Stride pipeline unit type

Note

💊 Check stride prescription pipeline unit for a higher-level abstraction.

Once there are no more unresolved dependencies in the resolver state (no more steps to be performed), such state becomes a “final state” (see Introduction to Thoth’s adviser principles for theoretical background). Pipeline units called “strides” are then called on the given final state to check whether the given final state should be accepted and treated as one of the pipeline products.

Main usage

  • Decide whether the given fully resolved software stack should be accepted and be treated as one of the pipeline products

    • Raising exception NotAcceptable will prevent from adding fully resolved (final) state to the pipeline products

  • Prematurely end resolution based on the the final state reached

    • Raising exception EagerStopPipeline will cause stopping the whole resolver run and causing resolver to return products computed so far

Real world examples

  • Filter out software stacks with same score in recommendations - most probably they include package-versions that do not differentiate resolved software stack quality

  • To test TensorFlow with different versions of numpy in Dependency Monkey a stride implementation can prevent from generating stacks that have same numpy version

  • Do not accept stacks for Dependency Monkey runs for which Thoth has observation already (for example performance related testing using performance indicators)

  • Randomly sample state space and run Amun inspection jobs to gather observations about Python ecosystem and packages present

Triggering unit for a specific package

To help with scaling the recommendation engine when it comes to number of pipeline units possibly registered, it is a good practice to state to which package the given unit corresponds. To run the pipeline unit for a specific package, this fact should be reflected in the pipeline unit configuration by stating package_name configuration option.
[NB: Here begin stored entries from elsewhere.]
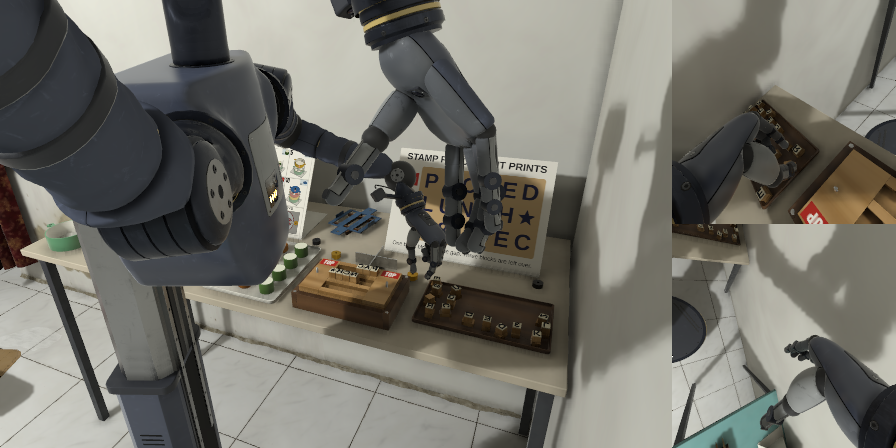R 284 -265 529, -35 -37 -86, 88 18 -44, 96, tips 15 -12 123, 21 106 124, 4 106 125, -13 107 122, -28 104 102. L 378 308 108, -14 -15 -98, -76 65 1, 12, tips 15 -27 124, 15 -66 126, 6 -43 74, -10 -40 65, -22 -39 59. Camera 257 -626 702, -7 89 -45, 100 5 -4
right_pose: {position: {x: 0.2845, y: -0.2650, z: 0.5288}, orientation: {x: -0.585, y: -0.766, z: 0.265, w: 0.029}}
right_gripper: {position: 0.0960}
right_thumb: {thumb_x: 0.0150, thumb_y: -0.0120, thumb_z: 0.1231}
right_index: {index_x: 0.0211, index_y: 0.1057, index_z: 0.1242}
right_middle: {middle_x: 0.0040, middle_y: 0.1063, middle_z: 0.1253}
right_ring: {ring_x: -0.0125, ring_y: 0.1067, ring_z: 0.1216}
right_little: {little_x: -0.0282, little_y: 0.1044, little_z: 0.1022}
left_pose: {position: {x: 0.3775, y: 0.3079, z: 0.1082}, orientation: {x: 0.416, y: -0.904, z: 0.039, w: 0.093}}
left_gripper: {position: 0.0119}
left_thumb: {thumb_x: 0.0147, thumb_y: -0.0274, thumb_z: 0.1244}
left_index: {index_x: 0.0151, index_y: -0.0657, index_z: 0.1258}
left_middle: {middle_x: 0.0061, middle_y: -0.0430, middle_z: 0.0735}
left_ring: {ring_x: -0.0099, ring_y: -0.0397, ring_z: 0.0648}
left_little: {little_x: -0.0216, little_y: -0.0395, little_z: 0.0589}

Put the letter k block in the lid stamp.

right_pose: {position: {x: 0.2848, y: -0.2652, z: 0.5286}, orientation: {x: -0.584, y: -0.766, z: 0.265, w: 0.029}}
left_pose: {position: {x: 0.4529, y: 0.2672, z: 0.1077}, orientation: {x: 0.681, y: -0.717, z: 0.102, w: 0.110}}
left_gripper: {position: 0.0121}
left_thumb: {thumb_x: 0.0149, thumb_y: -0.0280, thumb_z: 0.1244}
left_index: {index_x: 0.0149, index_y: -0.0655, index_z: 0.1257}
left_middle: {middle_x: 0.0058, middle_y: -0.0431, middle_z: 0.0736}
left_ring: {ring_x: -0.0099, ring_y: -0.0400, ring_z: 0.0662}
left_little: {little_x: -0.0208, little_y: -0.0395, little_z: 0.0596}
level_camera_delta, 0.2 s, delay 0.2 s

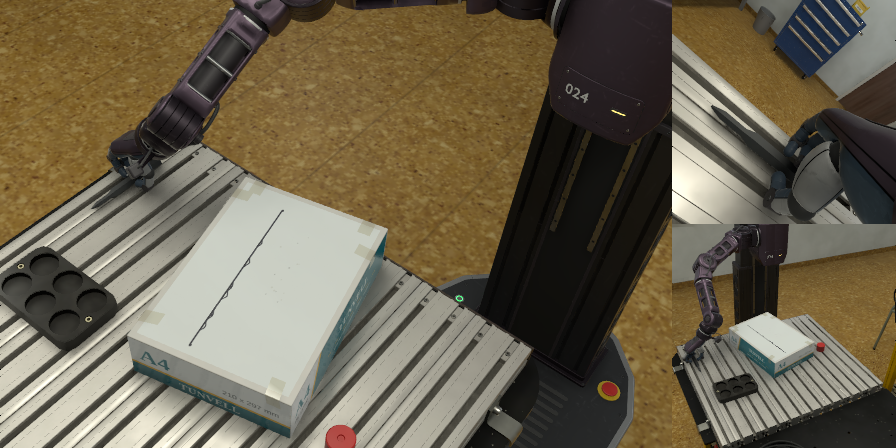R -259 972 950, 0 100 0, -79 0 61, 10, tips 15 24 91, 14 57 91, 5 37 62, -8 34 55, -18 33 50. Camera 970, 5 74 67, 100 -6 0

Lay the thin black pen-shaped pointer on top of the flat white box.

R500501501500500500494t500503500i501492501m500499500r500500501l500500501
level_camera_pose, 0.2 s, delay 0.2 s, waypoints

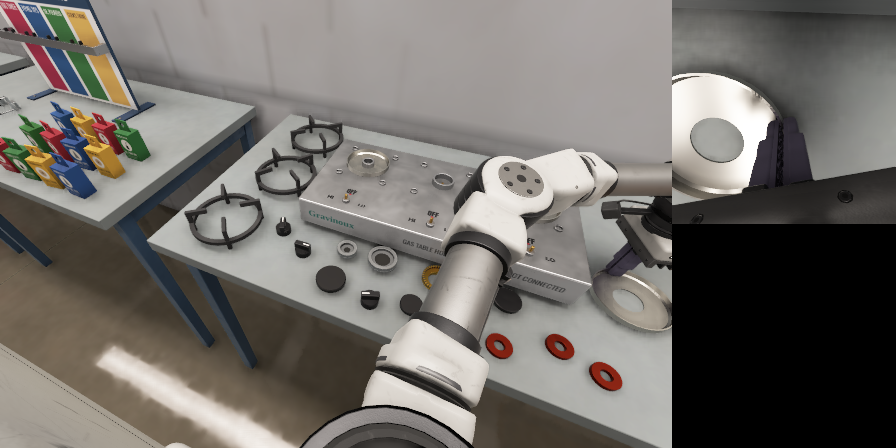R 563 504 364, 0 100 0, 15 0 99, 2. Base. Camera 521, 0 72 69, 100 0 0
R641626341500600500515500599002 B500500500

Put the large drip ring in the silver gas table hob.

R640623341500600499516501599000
An example can be a pipeline unit specific for TensorFlow packages, which should state package_name: "tensorflow" in the pipeline configuration.
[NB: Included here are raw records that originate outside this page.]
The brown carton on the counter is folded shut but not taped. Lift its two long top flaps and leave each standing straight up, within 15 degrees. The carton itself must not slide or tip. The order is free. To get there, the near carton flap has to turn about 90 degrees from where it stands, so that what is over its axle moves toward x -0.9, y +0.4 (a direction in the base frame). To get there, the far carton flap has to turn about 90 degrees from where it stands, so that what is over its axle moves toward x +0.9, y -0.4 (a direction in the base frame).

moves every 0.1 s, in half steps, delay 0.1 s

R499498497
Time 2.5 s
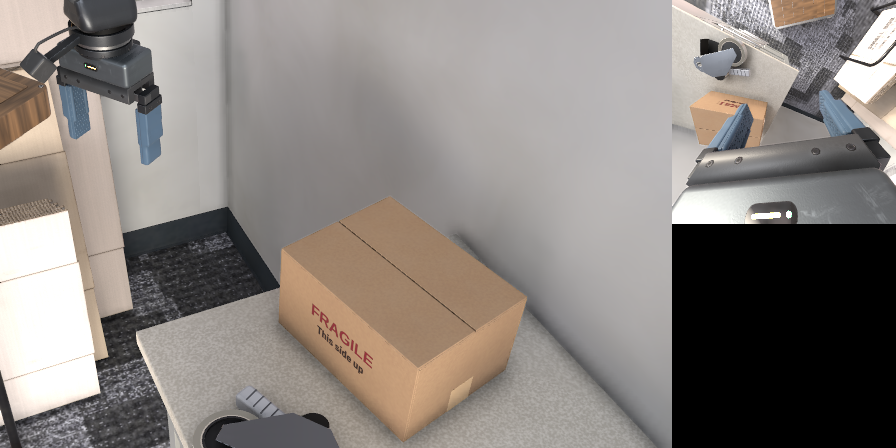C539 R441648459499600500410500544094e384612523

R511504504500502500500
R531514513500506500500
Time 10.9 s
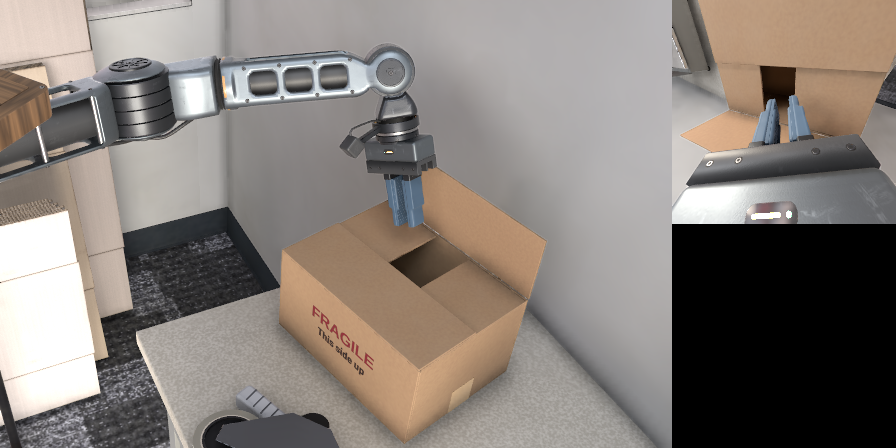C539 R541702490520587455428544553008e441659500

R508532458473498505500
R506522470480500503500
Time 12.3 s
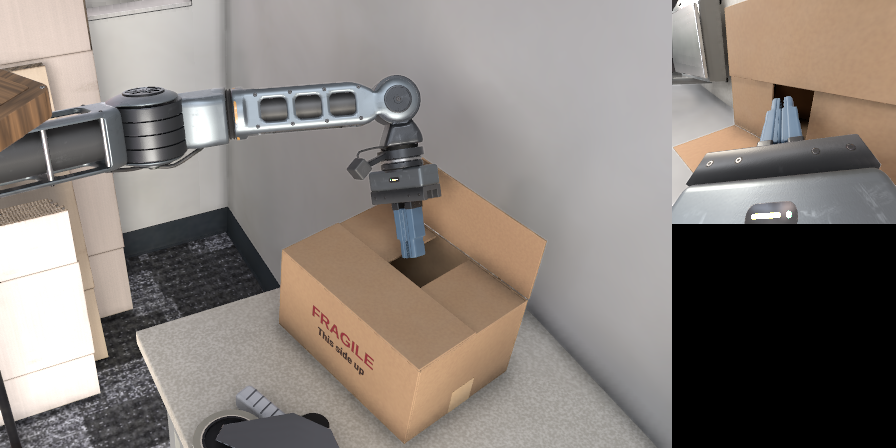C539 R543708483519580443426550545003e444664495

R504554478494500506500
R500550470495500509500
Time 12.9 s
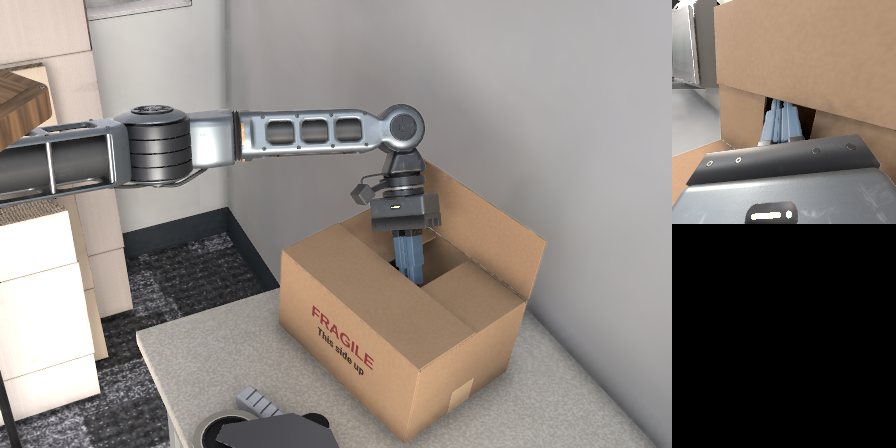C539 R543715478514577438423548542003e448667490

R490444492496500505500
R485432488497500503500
If the pipeline unit is generic for any package, the package_name configuration has to default to None.

An example implementation

from typing import Dict
from typing import List
from typing import Optional
from typing import Tuple
import random

from thoth.adviser.exceptions import NotAcceptable
from thoth.adviser import Stride
from thoth.python import PackageVersion


class StrideExample(Stride):
    """Flip a coin, heads discard the given state."""
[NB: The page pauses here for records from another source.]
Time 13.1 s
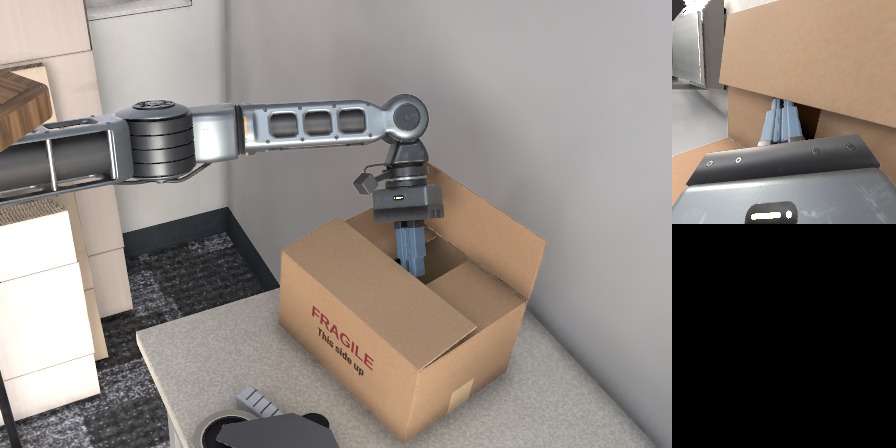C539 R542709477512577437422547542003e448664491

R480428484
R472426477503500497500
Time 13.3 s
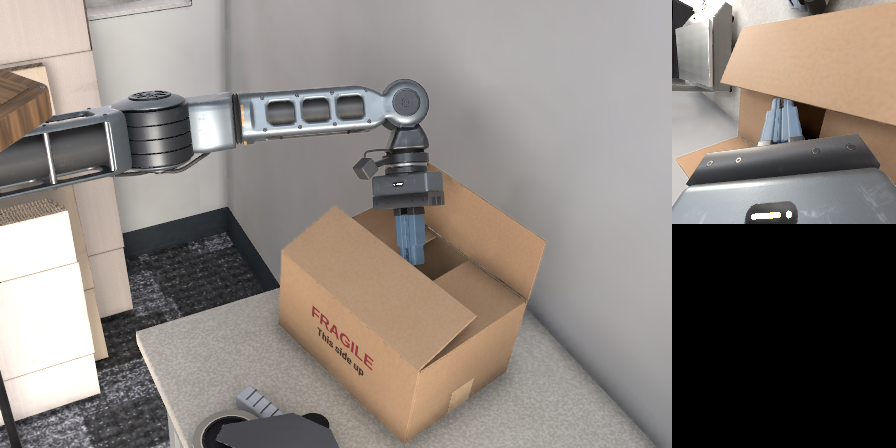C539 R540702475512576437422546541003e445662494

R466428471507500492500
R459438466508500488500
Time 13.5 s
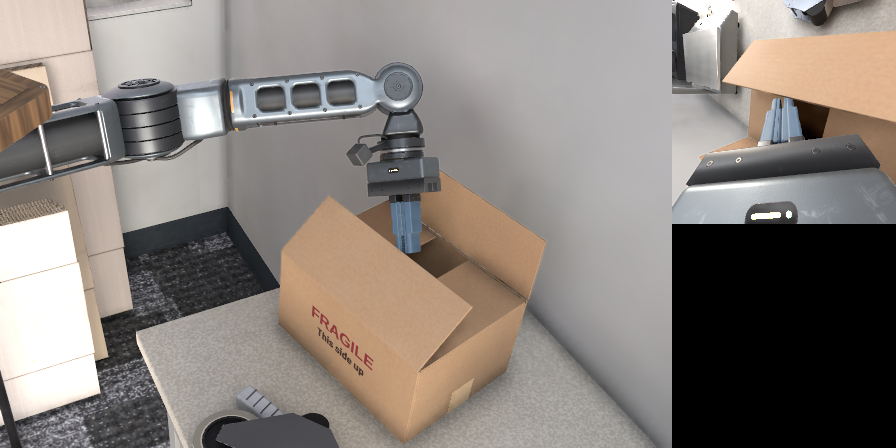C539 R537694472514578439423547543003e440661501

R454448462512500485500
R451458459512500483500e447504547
    CONFIGURATION_DEFAULT: Dict[str, Any] = {"package_name": None}  # The pipeline unit is not specific to any package.

    def run(self, state: State) -> None:
        """The main entry-point for stride implementation demonstration."""
        if bool(random.getrandbits(1)):
            raise NotAcceptable(
                f"State with score {state.score!r} was randomly discarded by flipping a coin"
            )

The implementation can also provide other methods, such as Unit.pre_run, Unit.post_run or Unit.post_run_report and pipeline unit configuration adjustment. See unit documentation for more info.